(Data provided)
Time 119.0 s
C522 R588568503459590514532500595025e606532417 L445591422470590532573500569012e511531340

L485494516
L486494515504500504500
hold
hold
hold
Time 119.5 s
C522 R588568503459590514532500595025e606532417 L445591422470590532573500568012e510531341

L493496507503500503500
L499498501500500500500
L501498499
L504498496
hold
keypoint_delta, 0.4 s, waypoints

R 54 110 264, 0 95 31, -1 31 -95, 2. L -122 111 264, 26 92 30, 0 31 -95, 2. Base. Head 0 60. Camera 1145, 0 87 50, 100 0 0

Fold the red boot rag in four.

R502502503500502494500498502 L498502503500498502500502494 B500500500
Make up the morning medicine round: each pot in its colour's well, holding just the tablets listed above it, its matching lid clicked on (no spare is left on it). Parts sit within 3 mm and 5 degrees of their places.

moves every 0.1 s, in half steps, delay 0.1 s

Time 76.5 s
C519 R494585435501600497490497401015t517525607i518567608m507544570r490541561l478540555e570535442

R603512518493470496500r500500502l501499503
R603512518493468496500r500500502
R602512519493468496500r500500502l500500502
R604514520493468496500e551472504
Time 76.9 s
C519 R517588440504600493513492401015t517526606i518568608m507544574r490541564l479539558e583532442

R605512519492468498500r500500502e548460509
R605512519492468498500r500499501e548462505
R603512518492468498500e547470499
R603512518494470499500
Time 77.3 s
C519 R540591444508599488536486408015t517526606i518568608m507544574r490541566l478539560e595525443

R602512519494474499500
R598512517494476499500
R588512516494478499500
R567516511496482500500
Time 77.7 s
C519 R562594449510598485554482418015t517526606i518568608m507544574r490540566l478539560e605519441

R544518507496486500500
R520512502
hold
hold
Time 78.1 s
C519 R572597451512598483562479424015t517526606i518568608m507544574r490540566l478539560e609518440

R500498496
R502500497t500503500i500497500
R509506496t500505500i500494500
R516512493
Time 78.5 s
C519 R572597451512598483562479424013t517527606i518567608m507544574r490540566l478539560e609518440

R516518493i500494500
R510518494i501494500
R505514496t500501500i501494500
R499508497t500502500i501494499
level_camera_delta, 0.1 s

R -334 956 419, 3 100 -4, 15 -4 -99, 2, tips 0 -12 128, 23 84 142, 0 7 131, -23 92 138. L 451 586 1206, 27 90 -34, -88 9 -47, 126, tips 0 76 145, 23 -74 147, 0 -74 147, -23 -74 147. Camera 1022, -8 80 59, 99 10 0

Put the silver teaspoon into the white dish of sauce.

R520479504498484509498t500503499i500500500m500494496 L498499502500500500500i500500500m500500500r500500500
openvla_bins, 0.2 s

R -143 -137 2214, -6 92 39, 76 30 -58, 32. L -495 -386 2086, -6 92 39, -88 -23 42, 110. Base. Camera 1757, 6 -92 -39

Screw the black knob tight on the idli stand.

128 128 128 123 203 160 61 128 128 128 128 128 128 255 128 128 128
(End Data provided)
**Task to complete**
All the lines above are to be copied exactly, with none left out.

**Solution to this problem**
Time 119.0 s
C522 R588568503459590514532500595025e606532417 L445591422470590532573500569012e511531340

L485494516
L486494515504500504500
hold
hold
hold
Time 119.5 s
C522 R588568503459590514532500595025e606532417 L445591422470590532573500568012e510531341

L493496507503500503500
L499498501500500500500
L501498499
L504498496
hold
keypoint_delta, 0.4 s, waypoints

R 54 110 264, 0 95 31, -1 31 -95, 2. L -122 111 264, 26 92 30, 0 31 -95, 2. Base. Head 0 60. Camera 1145, 0 87 50, 100 0 0

Fold the red boot rag in four.

R502502503500502494500498502 L498502503500498502500502494 B500500500
Make up the morning medicine round: each pot in its colour's well, holding just the tablets listed above it, its matching lid clicked on (no spare is left on it). Parts sit within 3 mm and 5 degrees of their places.

moves every 0.1 s, in half steps, delay 0.1 s

Time 76.5 s
C519 R494585435501600497490497401015t517525607i518567608m507544570r490541561l478540555e570535442

R603512518493470496500r500500502l501499503
R603512518493468496500r500500502
R602512519493468496500r500500502l500500502
R604514520493468496500e551472504
Time 76.9 s
C519 R517588440504600493513492401015t517526606i518568608m507544574r490541564l479539558e583532442

R605512519492468498500r500500502e548460509
R605512519492468498500r500499501e548462505
R603512518492468498500e547470499
R603512518494470499500
Time 77.3 s
C519 R540591444508599488536486408015t517526606i518568608m507544574r490541566l478539560e595525443

R602512519494474499500
R598512517494476499500
R588512516494478499500
R567516511496482500500
Time 77.7 s
C519 R562594449510598485554482418015t517526606i518568608m507544574r490540566l478539560e605519441

R544518507496486500500
R520512502
hold
hold
Time 78.1 s
C519 R572597451512598483562479424015t517526606i518568608m507544574r490540566l478539560e609518440

R500498496
R502500497t500503500i500497500
R509506496t500505500i500494500
R516512493
Time 78.5 s
C519 R572597451512598483562479424013t517527606i518567608m507544574r490540566l478539560e609518440

R516518493i500494500
R510518494i501494500
R505514496t500501500i501494500
R499508497t500502500i501494499
level_camera_delta, 0.1 s

R -334 956 419, 3 100 -4, 15 -4 -99, 2, tips 0 -12 128, 23 84 142, 0 7 131, -23 92 138. L 451 586 1206, 27 90 -34, -88 9 -47, 126, tips 0 76 145, 23 -74 147, 0 -74 147, -23 -74 147. Camera 1022, -8 80 59, 99 10 0

Put the silver teaspoon into the white dish of sauce.

R520479504498484509498t500503499i500500500m500494496 L498499502500500500500i500500500m500500500r500500500
openvla_bins, 0.2 s

R -143 -137 2214, -6 92 39, 76 30 -58, 32. L -495 -386 2086, -6 92 39, -88 -23 42, 110. Base. Camera 1757, 6 -92 -39

Screw the black knob tight on the idli stand.

128 128 128 123 203 160 61 128 128 128 128 128 128 255 128 128 128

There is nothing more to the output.